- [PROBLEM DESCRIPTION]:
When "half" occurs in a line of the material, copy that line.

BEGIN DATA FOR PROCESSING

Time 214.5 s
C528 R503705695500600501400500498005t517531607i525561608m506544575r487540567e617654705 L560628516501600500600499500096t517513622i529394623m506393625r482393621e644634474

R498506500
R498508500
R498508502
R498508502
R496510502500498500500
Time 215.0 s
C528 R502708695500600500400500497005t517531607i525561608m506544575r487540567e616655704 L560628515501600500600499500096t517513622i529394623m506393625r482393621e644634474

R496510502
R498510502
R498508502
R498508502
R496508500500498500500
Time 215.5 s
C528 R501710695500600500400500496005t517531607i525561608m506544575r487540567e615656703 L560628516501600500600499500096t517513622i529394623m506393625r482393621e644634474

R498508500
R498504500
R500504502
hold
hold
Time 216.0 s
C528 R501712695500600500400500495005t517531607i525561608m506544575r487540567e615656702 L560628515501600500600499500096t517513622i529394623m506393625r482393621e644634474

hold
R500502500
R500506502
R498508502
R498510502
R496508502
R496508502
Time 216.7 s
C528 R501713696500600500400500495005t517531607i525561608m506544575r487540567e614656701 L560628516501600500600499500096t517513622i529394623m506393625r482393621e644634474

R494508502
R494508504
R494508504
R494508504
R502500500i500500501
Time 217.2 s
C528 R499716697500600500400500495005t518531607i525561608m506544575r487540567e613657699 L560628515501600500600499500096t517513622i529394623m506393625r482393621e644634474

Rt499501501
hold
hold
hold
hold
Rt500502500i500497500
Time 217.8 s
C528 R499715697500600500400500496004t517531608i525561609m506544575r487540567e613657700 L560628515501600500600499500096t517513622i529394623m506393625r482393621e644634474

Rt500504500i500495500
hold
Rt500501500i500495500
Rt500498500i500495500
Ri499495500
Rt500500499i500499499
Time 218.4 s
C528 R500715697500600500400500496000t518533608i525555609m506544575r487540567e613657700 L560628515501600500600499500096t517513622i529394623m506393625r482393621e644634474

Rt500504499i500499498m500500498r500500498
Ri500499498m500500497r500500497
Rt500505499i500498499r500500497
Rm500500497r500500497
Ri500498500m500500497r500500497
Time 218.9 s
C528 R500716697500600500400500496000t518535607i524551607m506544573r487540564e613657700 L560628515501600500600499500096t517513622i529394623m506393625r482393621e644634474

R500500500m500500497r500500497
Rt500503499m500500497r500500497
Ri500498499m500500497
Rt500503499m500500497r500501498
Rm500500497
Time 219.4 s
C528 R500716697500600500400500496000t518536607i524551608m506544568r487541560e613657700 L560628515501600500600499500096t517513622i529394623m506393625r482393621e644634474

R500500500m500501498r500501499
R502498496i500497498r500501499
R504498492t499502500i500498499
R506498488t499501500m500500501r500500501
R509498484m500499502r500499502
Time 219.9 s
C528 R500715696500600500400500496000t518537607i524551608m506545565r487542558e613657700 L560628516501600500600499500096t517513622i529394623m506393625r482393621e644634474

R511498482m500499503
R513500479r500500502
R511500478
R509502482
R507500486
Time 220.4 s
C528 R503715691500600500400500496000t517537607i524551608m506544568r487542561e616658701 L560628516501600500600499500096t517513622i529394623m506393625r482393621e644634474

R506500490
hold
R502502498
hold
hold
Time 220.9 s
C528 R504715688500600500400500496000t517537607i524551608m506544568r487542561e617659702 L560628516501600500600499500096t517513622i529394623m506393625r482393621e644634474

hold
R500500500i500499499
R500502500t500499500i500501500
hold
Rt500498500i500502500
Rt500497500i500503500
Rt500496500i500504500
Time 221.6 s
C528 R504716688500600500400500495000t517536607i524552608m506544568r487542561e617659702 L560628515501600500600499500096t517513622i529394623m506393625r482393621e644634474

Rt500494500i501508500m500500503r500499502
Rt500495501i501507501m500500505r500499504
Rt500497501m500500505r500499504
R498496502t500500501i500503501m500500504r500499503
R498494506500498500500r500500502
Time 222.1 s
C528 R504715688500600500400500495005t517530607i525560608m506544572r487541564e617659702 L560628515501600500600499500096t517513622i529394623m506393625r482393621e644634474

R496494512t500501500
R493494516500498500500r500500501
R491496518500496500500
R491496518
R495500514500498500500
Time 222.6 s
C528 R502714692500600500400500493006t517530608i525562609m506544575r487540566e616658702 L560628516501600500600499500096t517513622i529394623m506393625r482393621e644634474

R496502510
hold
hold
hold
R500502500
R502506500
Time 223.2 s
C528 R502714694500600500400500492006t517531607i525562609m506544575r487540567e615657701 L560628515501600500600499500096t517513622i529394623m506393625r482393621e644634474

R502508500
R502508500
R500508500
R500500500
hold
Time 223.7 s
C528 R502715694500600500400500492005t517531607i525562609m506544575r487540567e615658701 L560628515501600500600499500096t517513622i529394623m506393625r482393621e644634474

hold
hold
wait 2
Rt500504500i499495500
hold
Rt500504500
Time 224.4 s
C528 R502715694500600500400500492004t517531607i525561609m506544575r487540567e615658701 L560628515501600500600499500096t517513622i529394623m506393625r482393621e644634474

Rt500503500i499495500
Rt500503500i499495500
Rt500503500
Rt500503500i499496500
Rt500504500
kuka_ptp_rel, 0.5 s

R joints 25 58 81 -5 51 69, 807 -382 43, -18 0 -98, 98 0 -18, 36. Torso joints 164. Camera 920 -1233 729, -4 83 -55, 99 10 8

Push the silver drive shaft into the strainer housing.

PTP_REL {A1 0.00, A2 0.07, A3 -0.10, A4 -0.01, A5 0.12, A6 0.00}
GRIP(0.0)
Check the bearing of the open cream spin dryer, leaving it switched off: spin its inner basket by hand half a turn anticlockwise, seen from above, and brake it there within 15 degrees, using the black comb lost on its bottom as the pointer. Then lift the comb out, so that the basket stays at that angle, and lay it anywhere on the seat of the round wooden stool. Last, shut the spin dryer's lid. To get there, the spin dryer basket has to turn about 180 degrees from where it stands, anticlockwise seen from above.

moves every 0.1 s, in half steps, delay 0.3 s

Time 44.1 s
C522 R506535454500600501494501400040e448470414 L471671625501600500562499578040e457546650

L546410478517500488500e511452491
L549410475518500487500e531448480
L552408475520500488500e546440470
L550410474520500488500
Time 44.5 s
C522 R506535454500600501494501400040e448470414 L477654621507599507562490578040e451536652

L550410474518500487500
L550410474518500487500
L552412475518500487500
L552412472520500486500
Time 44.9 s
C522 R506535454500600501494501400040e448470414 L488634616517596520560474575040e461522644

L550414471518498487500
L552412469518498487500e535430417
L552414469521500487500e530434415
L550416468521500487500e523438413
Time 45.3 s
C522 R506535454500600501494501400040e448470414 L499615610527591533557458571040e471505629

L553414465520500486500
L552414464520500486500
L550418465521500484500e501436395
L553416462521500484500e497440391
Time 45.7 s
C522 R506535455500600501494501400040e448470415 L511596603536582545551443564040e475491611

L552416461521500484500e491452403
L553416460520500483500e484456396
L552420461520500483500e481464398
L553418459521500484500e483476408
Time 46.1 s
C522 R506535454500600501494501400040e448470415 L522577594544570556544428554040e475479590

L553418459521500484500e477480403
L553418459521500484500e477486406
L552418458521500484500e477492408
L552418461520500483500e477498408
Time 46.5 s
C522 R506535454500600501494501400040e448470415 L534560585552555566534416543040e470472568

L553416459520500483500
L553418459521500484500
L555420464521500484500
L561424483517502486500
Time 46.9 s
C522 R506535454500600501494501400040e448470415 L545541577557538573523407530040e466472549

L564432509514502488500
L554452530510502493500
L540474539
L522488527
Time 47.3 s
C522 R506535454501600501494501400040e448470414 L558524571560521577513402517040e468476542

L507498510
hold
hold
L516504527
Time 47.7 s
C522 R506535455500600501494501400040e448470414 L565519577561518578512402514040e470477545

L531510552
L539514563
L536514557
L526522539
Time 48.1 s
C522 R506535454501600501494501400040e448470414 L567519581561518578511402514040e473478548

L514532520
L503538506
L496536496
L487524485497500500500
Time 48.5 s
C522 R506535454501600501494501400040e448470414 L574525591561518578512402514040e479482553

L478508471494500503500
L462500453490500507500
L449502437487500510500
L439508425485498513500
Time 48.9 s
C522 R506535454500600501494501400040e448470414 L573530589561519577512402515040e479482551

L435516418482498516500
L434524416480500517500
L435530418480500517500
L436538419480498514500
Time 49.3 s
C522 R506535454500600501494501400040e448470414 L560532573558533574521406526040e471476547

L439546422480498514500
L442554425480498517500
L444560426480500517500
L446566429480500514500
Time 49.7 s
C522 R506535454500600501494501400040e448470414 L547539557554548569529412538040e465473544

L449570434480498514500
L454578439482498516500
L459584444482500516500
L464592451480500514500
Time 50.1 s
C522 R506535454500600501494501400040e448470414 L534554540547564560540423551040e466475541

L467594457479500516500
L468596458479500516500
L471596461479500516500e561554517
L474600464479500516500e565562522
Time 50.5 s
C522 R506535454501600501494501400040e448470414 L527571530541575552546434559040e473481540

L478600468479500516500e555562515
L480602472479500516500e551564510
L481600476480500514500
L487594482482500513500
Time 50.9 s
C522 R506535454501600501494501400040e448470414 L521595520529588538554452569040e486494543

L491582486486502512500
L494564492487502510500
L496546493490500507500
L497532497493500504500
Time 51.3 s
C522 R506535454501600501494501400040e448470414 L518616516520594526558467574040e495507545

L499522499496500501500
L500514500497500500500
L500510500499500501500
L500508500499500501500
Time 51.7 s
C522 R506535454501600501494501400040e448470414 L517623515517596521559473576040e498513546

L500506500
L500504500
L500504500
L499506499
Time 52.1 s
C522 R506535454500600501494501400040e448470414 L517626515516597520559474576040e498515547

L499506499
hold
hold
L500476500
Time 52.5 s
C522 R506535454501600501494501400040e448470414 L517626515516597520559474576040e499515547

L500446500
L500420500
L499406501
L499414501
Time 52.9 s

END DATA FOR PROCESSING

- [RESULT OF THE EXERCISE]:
Check the bearing of the open cream spin dryer, leaving it switched off: spin its inner basket by hand half a turn anticlockwise, seen from above, and brake it there within 15 degrees, using the black comb lost on its bottom as the pointer. Then lift the comb out, so that the basket stays at that angle, and lay it anywhere on the seat of the round wooden stool. Last, shut the spin dryer's lid. To get there, the spin dryer basket has to turn about 180 degrees from where it stands, anticlockwise seen from above.
moves every 0.1 s, in half steps, delay 0.3 s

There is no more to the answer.